During our travel between sites, we had an open mic time to process our thoughts and reactions and to lament together. I wasn’t even considering sharing what was going on inside, but my pastor, Mark Vroegop, leaned over and asked if I would share. What I didn’t know was that he was inviting me into healing.

I didn’t get two sentences out before I began to weep. I told these new friends something I had never shared with anyone. I told them my heart harbored hate towards black brothers and sisters. I told them how I rode in vehicles with nooses and beaters. I told them that the memorial was not merely our country’s history, it was my history. I told them that my sin contributed to the pain and oppression of real people. As I confessed these things, an African American sister held me, understanding the pain I was expressing. In a bus full of weeping, you could hear shouts of “I love you, Zach,” “Zach, I love you, bro,” “I forgive you, brother.”

See, I had “repented” of my racist sins, yet I had confessed it to no one. I harbored so much shame and guilt, and I did not know what it was or even understand it was there. I hadn’t yet experienced a James 5:16 type of healing: “Confess your sins to another and pray with one another so that you may be healed.”

When my sister held me and when my brother shouted love and forgiveness, it was as if Jesus himself was holding me and telling me how much he loved me. People who should hate me, people who shouldn’t trust me, people who I hated; held me, cried with me, loved me. That is what God used to heal me.

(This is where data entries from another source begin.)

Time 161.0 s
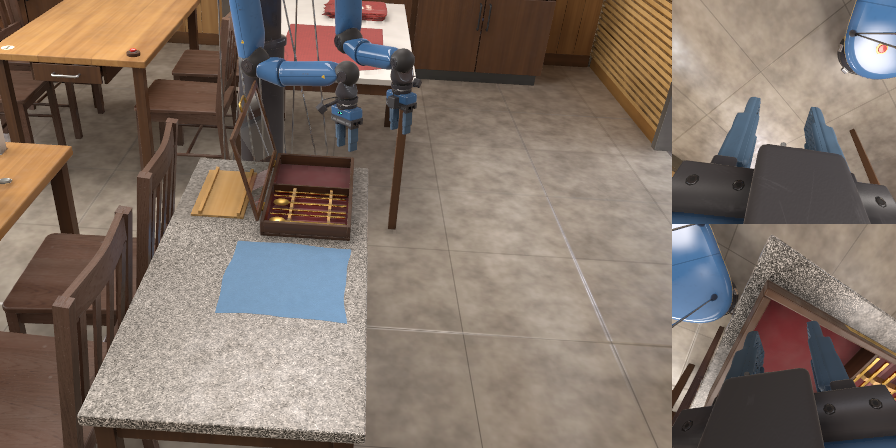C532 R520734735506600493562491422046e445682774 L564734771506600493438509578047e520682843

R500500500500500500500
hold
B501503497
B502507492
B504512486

To My Black Brothers & Sisters

I am sorry. I may not have caused you particularly pain, but I have caused pain. I have participated in a lifestyle that sought your demise. I have looked down upon you and have hated you in my heart. I can’t take that back. I can tell you today that I love you because of Jesus and a few men who loved me. I can tell you that there is hope in Jesus for healing and reconciliation. God is on the move, despite how I, or others, have treated you. I can’t take back what I have done or thought, but I can commit to standing in the gap and locking arms with you for peace, justice, and mercy in the world. 

To My White Brothers & Sisters

We have all been formed by the manner in which we were raised, what we were or weren’t taught, and the people with whom we spend time. Every human being has biases. That doesn’t mean you are or were like me, but we all share this sinful tendency toward partiality.

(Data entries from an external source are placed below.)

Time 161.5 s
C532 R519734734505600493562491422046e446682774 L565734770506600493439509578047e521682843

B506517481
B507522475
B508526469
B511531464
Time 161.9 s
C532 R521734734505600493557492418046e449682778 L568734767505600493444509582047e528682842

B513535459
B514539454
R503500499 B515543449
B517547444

If you haven’t already, befriend someone who doesn’t look like you. Don’t seek their advice or go to them to argue. Become friends with someone ethnically different than you. Begin to knit your heart to theirs through sharing life, family, and dreams. What you will find is that you will start to love what they love and hate what they hate.  

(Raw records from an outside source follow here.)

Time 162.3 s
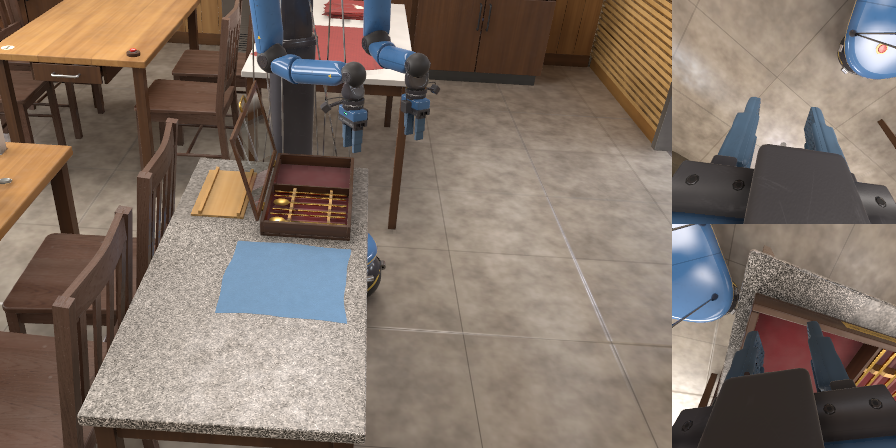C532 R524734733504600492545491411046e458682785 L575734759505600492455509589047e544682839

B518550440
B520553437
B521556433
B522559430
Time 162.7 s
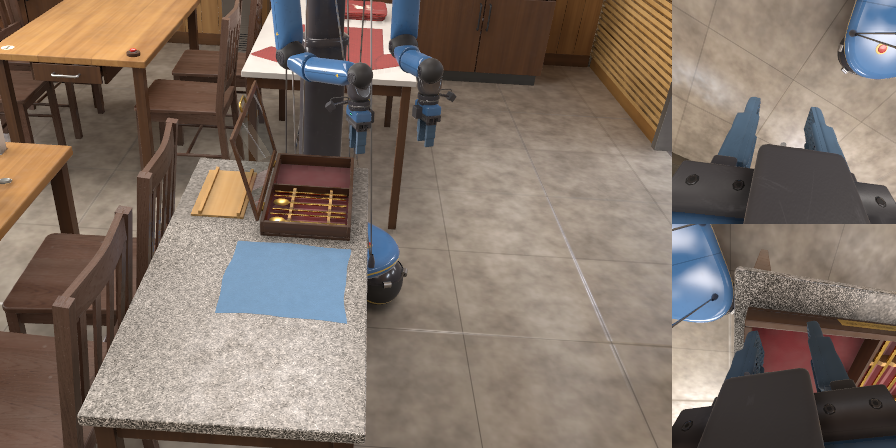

Even though you may not have experienced what they have experienced, you will be able to see the world through their lens. Don’t be afraid of this. This is how God teaches us how to love and sometimes uses to reveal our sin. When we commit to love, joy is on the other side. 

My Ongoing Story: Freedom from Racism

My story is an Exodus story. I lived in bondage to a worldview that thought people were inferior to me. That was my norm. I harbored hatred and anger in my heart toward black men and women made in the image of God. The Lord has brought me out of that Egypt, but I am still on a journey toward glory. I have biases I am still working on, and I need Christian brothers and sister in my life to help me see them. But with God’s help, I long for the day when I don’t have to worry about biases anymore and we live in perfect harmony with the King.

My story is not the solution to the racial divide in America. There is no three-step process for the repentance and healing of our racially divided country. But it is proof that there is hope. Friend, if God softened my dark, cold, racist heart, he can do it for anyone. I know there are other “Zachs” out there. My prayer is that relationships are formed in such a way that the power of the gospel brings repentance and reconciliation. Then, maybe our churches and communities will see the glorious picture of the gospel through repentance, confession, lamenting, and healing.